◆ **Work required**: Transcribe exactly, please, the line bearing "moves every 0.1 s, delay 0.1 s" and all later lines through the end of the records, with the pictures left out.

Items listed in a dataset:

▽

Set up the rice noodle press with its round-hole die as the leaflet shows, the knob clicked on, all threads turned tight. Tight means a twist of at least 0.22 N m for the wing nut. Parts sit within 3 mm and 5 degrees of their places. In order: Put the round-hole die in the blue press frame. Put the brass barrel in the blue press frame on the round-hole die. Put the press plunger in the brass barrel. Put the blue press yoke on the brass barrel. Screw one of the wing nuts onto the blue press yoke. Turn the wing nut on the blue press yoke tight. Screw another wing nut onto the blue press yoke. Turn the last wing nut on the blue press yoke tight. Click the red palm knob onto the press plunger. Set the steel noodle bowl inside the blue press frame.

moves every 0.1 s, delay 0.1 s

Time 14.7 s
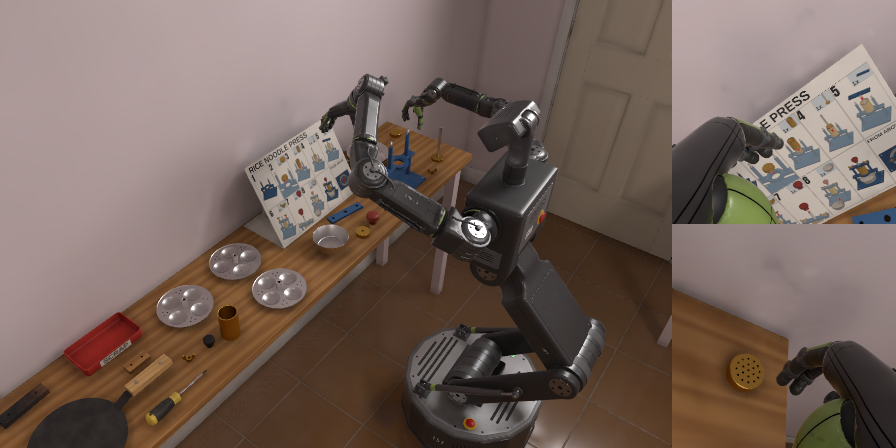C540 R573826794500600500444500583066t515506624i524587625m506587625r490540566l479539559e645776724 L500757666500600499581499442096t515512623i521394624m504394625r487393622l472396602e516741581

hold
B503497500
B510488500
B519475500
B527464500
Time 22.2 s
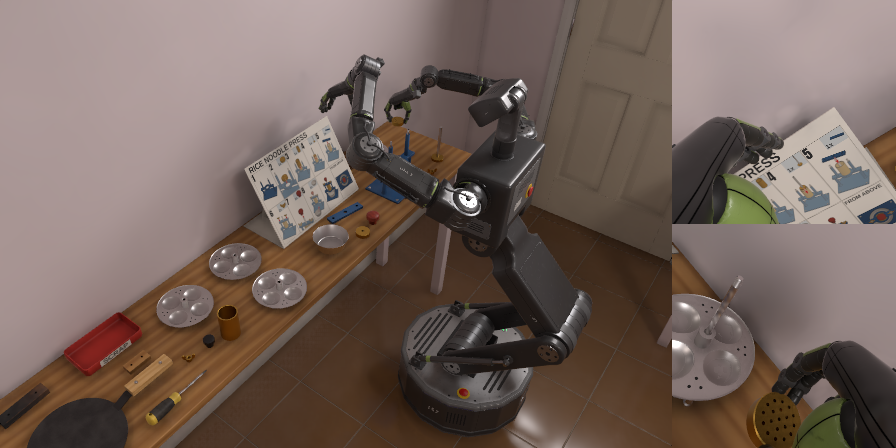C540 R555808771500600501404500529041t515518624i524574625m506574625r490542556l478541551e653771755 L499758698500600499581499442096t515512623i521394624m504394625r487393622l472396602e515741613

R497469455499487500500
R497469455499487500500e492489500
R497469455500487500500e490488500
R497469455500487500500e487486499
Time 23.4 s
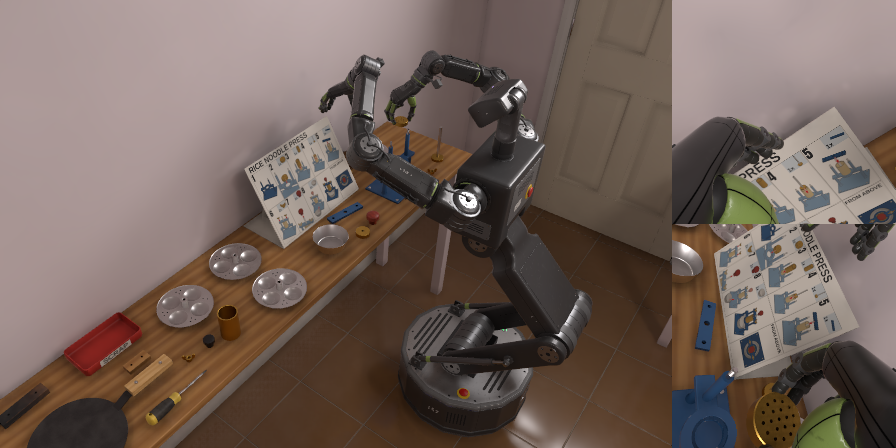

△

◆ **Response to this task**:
moves every 0.1 s, delay 0.1 s

Time 14.7 s
C540 R573826794500600500444500583066t515506624i524587625m506587625r490540566l479539559e645776724 L500757666500600499581499442096t515512623i521394624m504394625r487393622l472396602e516741581

hold
B503497500
B510488500
B519475500
B527464500
Time 22.2 s
C540 R555808771500600501404500529041t515518624i524574625m506574625r490542556l478541551e653771755 L499758698500600499581499442096t515512623i521394624m504394625r487393622l472396602e515741613

R497469455499487500500
R497469455499487500500e492489500
R497469455500487500500e490488500
R497469455500487500500e487486499
Time 23.4 s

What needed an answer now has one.